土壁、板壁、格子壁というものは、工業製品ではありません。それを作る職人の技術によって品質が大きく左右されます。「つくる人の技術によって性能にばらつきがあり、一律な評価をしづらい」ということが、今まで伝統構法が基準法に位置づけられにくかったひとつの理由です。たしかに、木のクセを一本一本、目で見て、職人の技術で組んでいく伝統構法の家は、工場の管理下で精算される均一な量産部材を組み立ててできる家とをくらべれば、つくり手の技に依存する割合が高いのです。そのことが、一品生産品のきめ細かな対応にもつながるのですが。

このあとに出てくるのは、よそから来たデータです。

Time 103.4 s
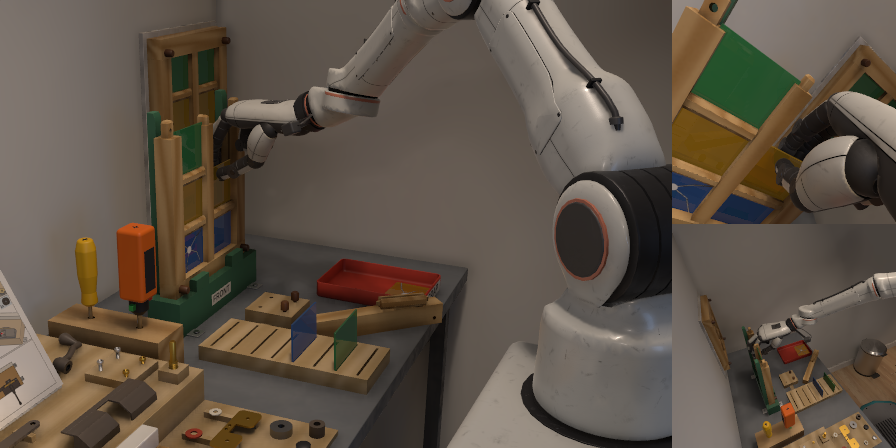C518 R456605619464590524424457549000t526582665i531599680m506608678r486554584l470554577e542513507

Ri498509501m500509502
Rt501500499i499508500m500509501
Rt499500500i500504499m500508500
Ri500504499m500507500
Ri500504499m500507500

今までの「土壁0.5」という低い評価の時には、その土壁がどういう仕様なのか、ということまでは細かく規定されていませんでした。裏を返せば、いい加減なつくりのものであるかもしれないことも考え、安全側をみて、低い倍率しか与えていなかった、という言い方もできます。ところが、今回の条文では、土壁のつくり方ひとつをとっても、貫の厚み、土壁を塗る下地となる小舞の材料や編み方など、細かく仕様が示されています。つまり、土壁であればそれでいい、ということではなく、きちんとした仕事を確実に行える技術や技能が要求されているのです 。

■伝統構法を成り立たせているのは職人の技術

量産化は人の手間を減らし、目先のコストをいかに下げるかを目指してきました。が、それと同時に、人の手も技術という大切なものを失ってしまったようです。今までの建築基準法が、簡便な「在来工法」や、職人の技術の割合を最小限にしていくことをめざす工業製品の家づくりを結果として推進してしまったことが、日本のすぐれた職人文化を衰退させる方向にはたらいてきたことも確かです。

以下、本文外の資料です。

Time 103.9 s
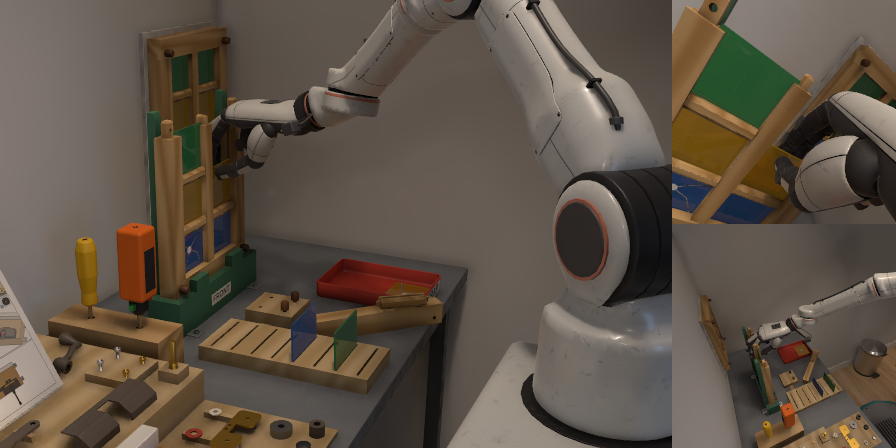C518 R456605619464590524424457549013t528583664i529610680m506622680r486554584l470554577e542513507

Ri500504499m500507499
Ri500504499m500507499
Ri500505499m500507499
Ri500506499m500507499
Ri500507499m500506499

その建築基準法の条文が、職人の技術や経験にまで踏み込むようになった。悪くとれば「なんでも細かにマニュアル化して・・・・」に陥る危険もありますが、家づくりの最低基準を示す建築基準法において、職人の技術を、継承可能なものとして、さらに、継承されてふさわしいレベルで位置づけているということは、現時点では画期的なことではないでしょうか。

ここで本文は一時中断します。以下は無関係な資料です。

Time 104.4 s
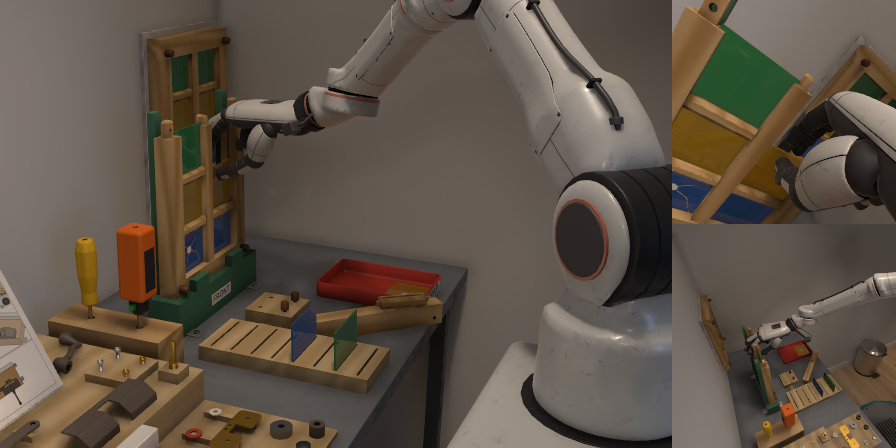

なんのことはない、今まで親方に怒鳴られながら修行を積んできた職人の技術が不可欠だ、ということなのです。幸いにも木の家ネットの仲間は、土壁の技術に限らず、木のクセを読み、木を刻み、組みあげるなど、親方から受け継いできた技術を現代に生かし、家づくりを実践しています。今後、土壁以外の伝統構法の技術についての見直しが本格的に進みそうです。木の家ネットとしても、伝統構法の家づくりの現場に携わる立場から、これらの技術がよい形で未来につながっていくためにのによい形で位置づけていくために必要な発信や活動を続けていきます。読者のみなさんにも、伝統構法の家づくりを望まれるのであれば「職人の技術」がその質を大きく左右するのだということをぜひ覚えておいて、腕のいい職人さんに頼まれることをお勧めします!